- Nickname: Orlovi ('Eagles')
- Type: Informal supporters' group, Ultras
- Teams: Serbia national football team; Serbia national basketball team; Serbia men's national handball team; Serbia national water polo team; Serbia national volleyball team;
- Headquarters: Serbia

= Beli Orlovi (supporter group) =

Organized supporters of Serbian sports teams

Beli Orlovi (Бели Орлови, 'White Eagles') is the name for informal groups of organized supporters of Serbian sport teams and athletes, especially of the Serbia national football team. Besides football, they also support other sport sections of Serbia, especially basketball, water polo, volleyball, handball, tennis. The name Beli Orlovi refers to the national symbol of Serbia, the double headed white Serbian eagle.

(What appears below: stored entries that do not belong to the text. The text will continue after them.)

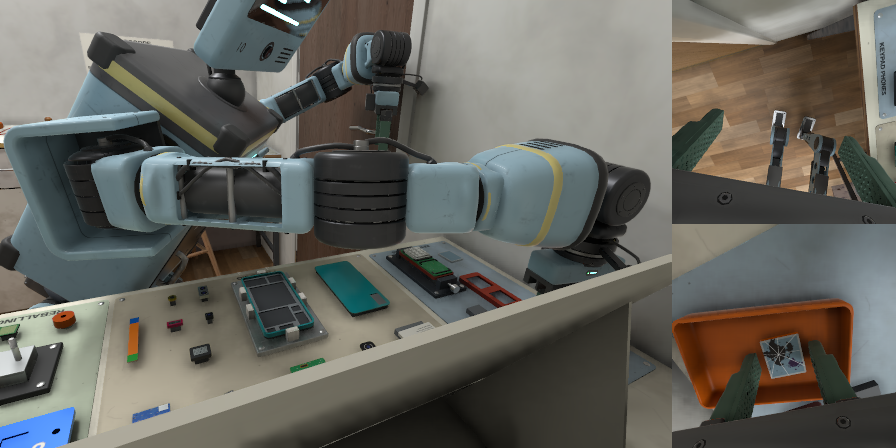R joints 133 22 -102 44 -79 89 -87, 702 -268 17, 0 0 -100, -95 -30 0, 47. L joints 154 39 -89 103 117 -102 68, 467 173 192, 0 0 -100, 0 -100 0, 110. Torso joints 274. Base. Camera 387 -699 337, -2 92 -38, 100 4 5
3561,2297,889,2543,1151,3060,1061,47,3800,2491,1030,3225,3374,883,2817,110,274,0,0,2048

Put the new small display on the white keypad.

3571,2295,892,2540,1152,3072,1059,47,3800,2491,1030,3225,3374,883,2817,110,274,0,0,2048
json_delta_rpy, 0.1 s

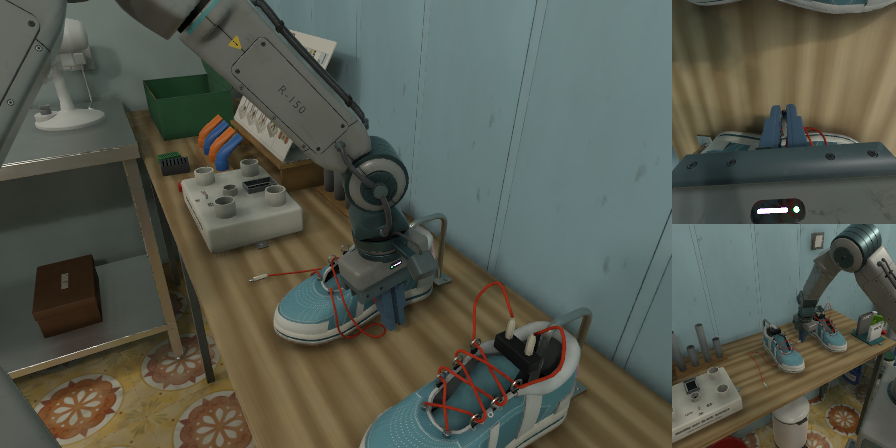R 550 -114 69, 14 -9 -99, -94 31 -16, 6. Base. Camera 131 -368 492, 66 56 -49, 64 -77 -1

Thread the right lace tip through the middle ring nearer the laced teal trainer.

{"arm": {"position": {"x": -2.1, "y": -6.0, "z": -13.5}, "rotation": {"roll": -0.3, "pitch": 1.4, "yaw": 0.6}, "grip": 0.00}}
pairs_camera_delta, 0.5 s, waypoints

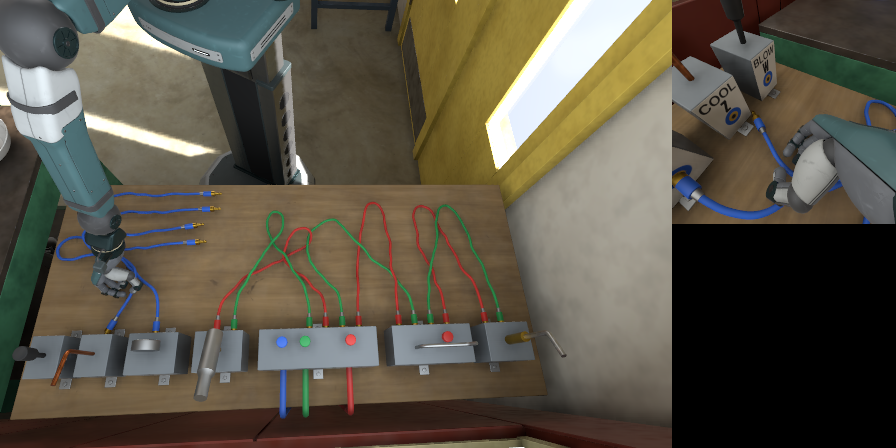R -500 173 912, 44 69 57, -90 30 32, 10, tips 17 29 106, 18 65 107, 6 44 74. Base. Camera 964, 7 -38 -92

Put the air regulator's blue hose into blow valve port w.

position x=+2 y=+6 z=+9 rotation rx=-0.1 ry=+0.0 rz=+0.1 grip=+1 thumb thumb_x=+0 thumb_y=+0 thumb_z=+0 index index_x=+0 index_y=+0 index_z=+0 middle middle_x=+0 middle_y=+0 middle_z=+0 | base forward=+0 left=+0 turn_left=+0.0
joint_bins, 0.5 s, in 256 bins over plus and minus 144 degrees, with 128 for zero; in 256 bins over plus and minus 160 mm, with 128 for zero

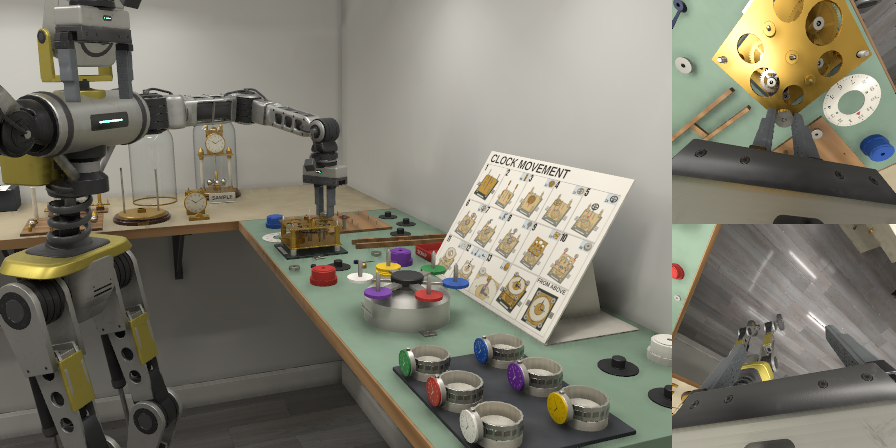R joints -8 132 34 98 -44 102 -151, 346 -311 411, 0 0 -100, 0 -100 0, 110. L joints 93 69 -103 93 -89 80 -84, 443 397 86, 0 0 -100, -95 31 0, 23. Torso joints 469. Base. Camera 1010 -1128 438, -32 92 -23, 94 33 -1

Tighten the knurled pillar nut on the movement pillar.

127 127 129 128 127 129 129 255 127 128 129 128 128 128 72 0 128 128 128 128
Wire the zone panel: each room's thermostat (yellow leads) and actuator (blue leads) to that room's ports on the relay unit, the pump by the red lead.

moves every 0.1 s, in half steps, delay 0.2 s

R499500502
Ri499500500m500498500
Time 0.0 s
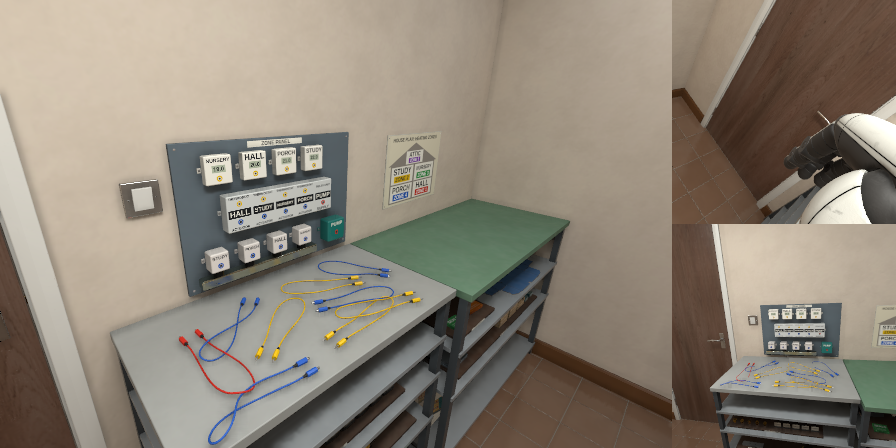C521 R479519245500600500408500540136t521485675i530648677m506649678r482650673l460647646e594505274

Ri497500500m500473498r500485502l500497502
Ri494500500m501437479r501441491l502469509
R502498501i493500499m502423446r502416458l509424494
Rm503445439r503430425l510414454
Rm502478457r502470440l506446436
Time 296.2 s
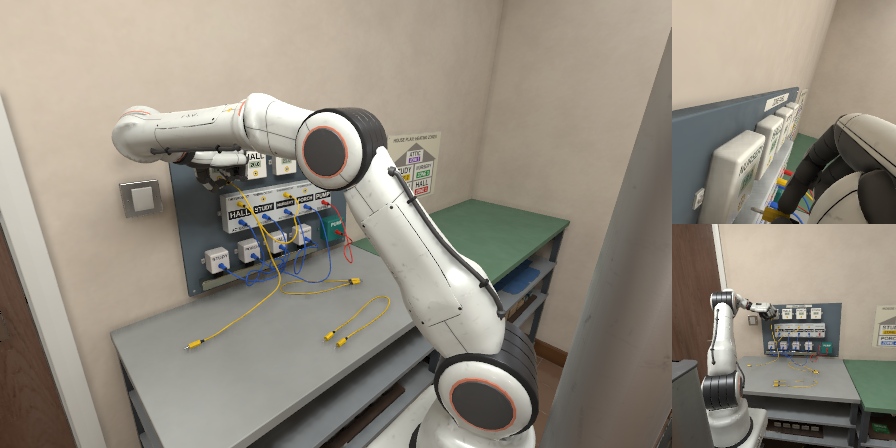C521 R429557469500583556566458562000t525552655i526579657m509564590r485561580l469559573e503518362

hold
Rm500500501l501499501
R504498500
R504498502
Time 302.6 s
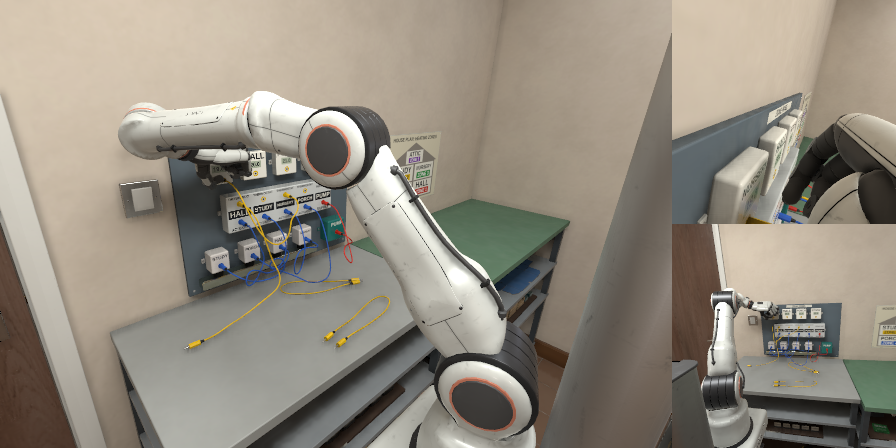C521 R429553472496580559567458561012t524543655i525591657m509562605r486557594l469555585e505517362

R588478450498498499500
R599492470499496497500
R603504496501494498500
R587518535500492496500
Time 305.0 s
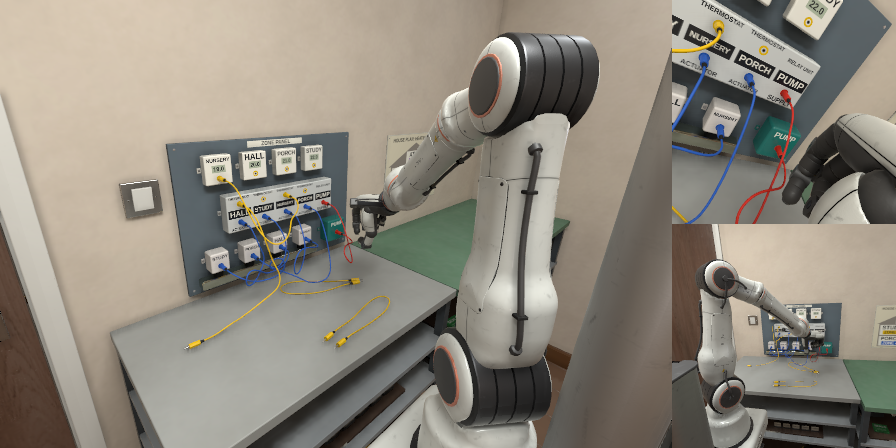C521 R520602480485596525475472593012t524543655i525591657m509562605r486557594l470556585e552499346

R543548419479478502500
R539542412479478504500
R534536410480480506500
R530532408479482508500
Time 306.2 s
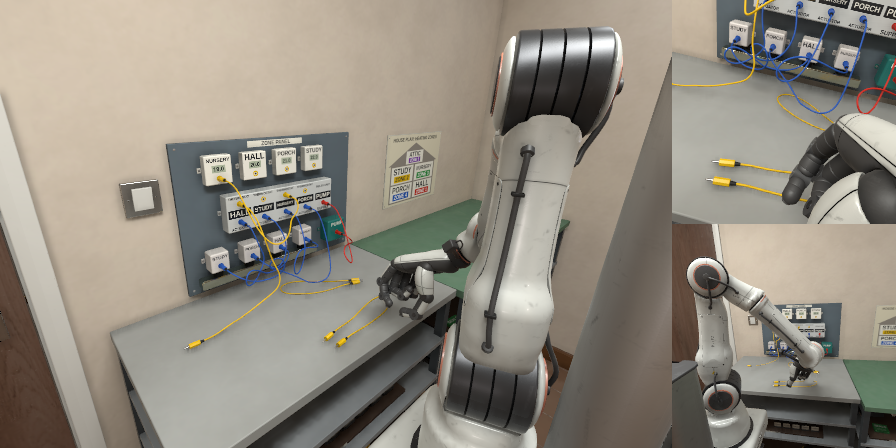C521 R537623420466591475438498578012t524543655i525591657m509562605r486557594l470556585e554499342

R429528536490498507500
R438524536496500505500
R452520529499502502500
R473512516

Under the Beli Orlovi gather not only the ordinary Serbian fans, but also members of all Serbian organized supporter groups such as the Delije, Grobari, Firmaši, Meraklije, Crveni Đavoli, Marinci, Plava Unija and others, as one supporter group where counts only the support of Serbia in Sport. Besides Serbia, the Beli Orlovi has also members in Montenegro, Bosnia and Herzegovina, especially in the Bosnian Serb entity Republika Srpska, and Croatia. They also have many supporters in all other former Yugoslavian republics like Macedonia and Slovenia and in the Serbian diaspora, especially in Germany, Austria, Switzerland, Sweden, the United States, Canada and Australia, as well as in the Yugoslav diaspora.